Сравните эту ситуацию с наркотической зависимостью. Хотя наука продемонстрировала, что наша система вознаграждения буквально жаждет недостающего наркотика, мы считаем зависимого, по крайней мере отчасти, ответственным за свое поведение. Подразумевается, что это намерение продолжать принимать наркотики до определенной степени находится под его контролем. В этом случае мы приписываем степень намеренности, основанную на нашем широком взгляде/желании/понимании/надежде на то, как мы можем/должны вести себя. Довольно трудно представить приписывание намерения без инкорпорирования в него личных нравственных ориентиров. Аналогично то, как мы воспринимаем намерение, всегда будет отчасти находиться под влиянием нашего собственного ощущения и понимания чувства агентивности. Если бы существовал единый разработчик человеческой судьбы, это можно было бы счесть изысканным озорством – создать непроизвольные ментальные ощущения, влияющие на наше решение о том, насколько осознанное намерение участвует в мыслях или действиях, а затем использовать эту интерпретацию для попытки создания справедливой системы социального порядка.

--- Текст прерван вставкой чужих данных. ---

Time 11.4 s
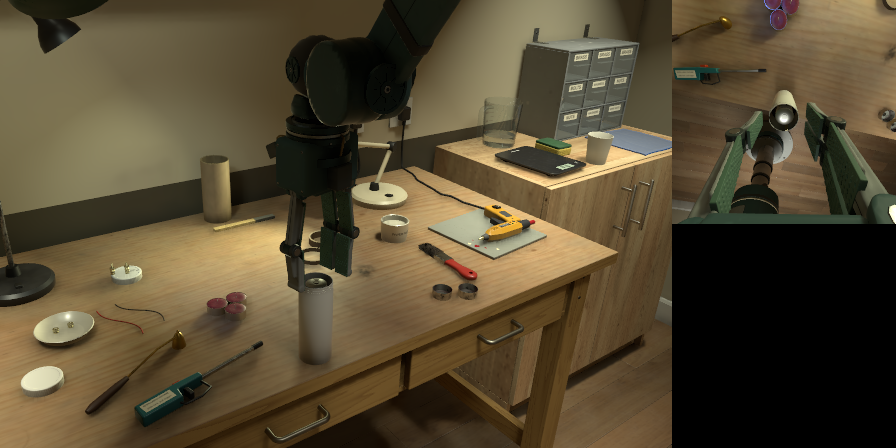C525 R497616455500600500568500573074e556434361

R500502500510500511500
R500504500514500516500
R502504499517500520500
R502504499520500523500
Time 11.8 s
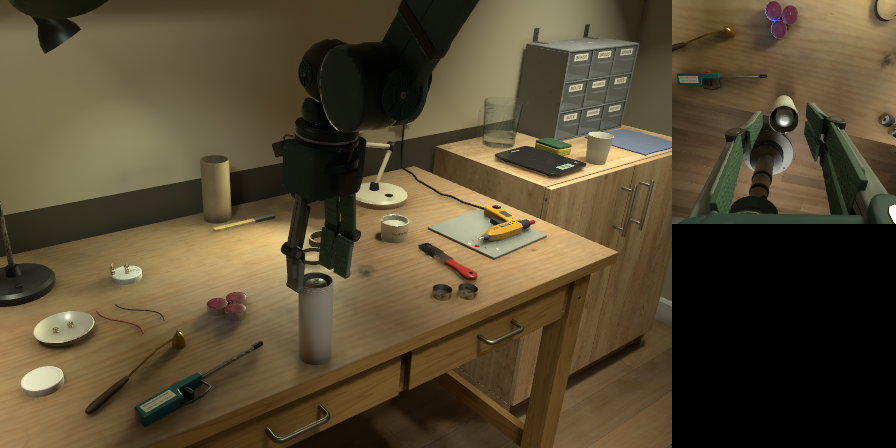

Существуют также другие аргументы на этот счет, однако мысль кажется весьма прозрачной. Если намерение может существовать вне осознанной осведомленности и не может быть непосредственно исследовано, понимание любого психологического состояния, требующего оценки намеренности, будет оставаться неполным.

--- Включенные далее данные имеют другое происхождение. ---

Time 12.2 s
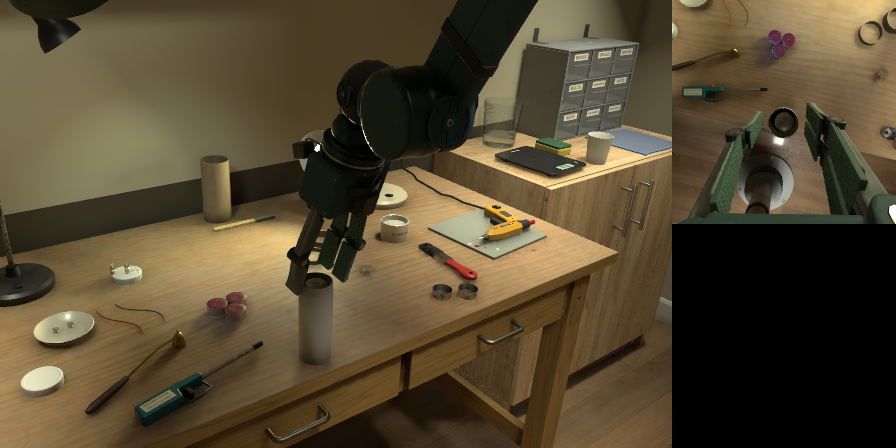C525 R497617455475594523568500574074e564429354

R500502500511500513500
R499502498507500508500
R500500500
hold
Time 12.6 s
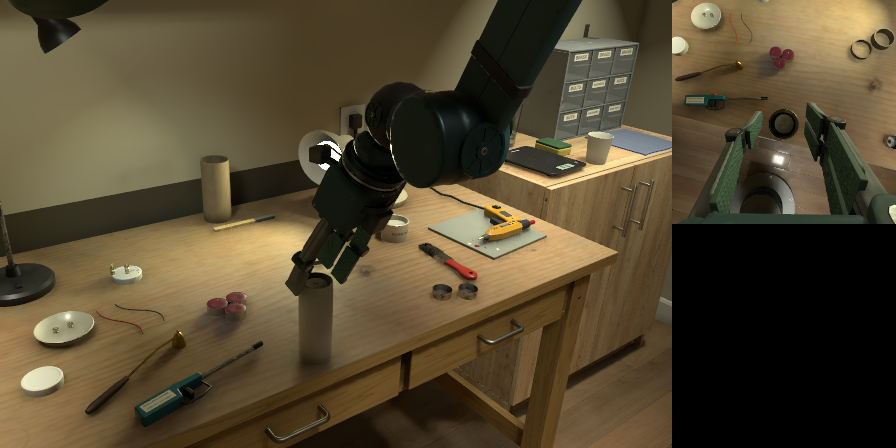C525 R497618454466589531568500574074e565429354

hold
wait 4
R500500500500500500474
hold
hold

Немного истории неврологии: до того, как стало возможно МРТ-сканирование мозга, основным инструментом для сопоставления активности мозга с поведением была электроэнцефалография (ЭЭГ). Определенные паттерны ЭЭГ коррелировались с различными психическими состояниями и заболеваниями: шизофренией, депрессией, обсессивно-компульсивным расстройством – и некоторыми типами личности, среди прочего. Решения на основе этих корреляций часто были катастрофическими. Одним из наиболее трагических и необязательных результатов такой неоправданной широкой трактовки паттерном ЭЭГ были паттерны, возникавшие у преступников, совершавших неоднократные акты насилия. Корреляционную связь перепутали с причиной. Исследователи предполагали, что этот паттерн ЭЭГ отражает фундаментальную нестабильность мозга, которая непосредственно порождает приступы насилия так же, как патологическое возбуждение в коре мозга может вызвать судороги.
В результате хронические преступники подвергались радикальным методам лечения, варьирующимся от попыток медикаментозно подавить соответствующий характер ЭЭГ до лоботомии, имплантирования электродов и попыток прямого стимулирования мозга. Когда ни один из методов лечения не принес результата, а последующие долгосрочные исследования не помогли достичь точности в прогнозировании повторения эпизодов насилия, изначальные открытия специфических паттернов ЭЭГ были переинтерпретированы. Теперь стало казаться, что эти паттерны ЭЭГ отражают прежние повреждения мозга, распространенные среди тех, кто подвергался жестокому обращению или часто дрался. Иссечение соответствующих областей мозга больше не имело физиологического значения. Целого этапа благонамеренных, но в конечном итоге бесполезных и часто наносящих ущерб здоровью методов лечения можно было бы избежать, если бы нейробиологи тщательно рассмотрели ограничения использования ЭЭГ в изучении поведения. К сожалению, эта история дикого первичного энтузиазма в отношении определенных нейробиологических открытий, за которым следует спокойное и мудрое осмысление других возможных интерпретаций, не думает уходить в прошлое. Негативные уроки истории куда меньше осаждают энтузиазм исследователей, чем его возбуждают позитивные выводы, поставляемые новыми научными методами.
Превосходный пример – история научного чтения мыслей. 2 июля 1996 г. New York Times опубликовала сообщение, что результаты исследования с помощью ПЭТ (позитронно-эмиссионная томография – метод функциональной визуализации мозга) продемонстрировали, что для обработки «истинных» и «ложных» воспоминаний используются различные области мозга. Так, субъектам исследования показывали слова «конфета», «пирожное» и «шоколад», а затем спрашивали, было ли среди представленных слов слово «сладкий». По словам д-ра Дэниэла Шактера, профессора психологии Гарвардского университета и специалиста по памяти, когда участники исследования вспоминали реально представленные им слова и слова, которые они вспомнили ошибочно, у них активировались разные области мозга. Первый вывод Шактера: «Мы убеждены, что получили подсказку к тому, как работает ложная память». Шактер думал, что активация различных областей представляла собой различные механизмы для «истинных» и «ложных» воспоминаний. Ларри Р. Сквайр, специалист по нейропсихологии памяти Калифорнийского университета в Сан-Диего, подтвердил: «Это веха в сфере изучения памяти» [171].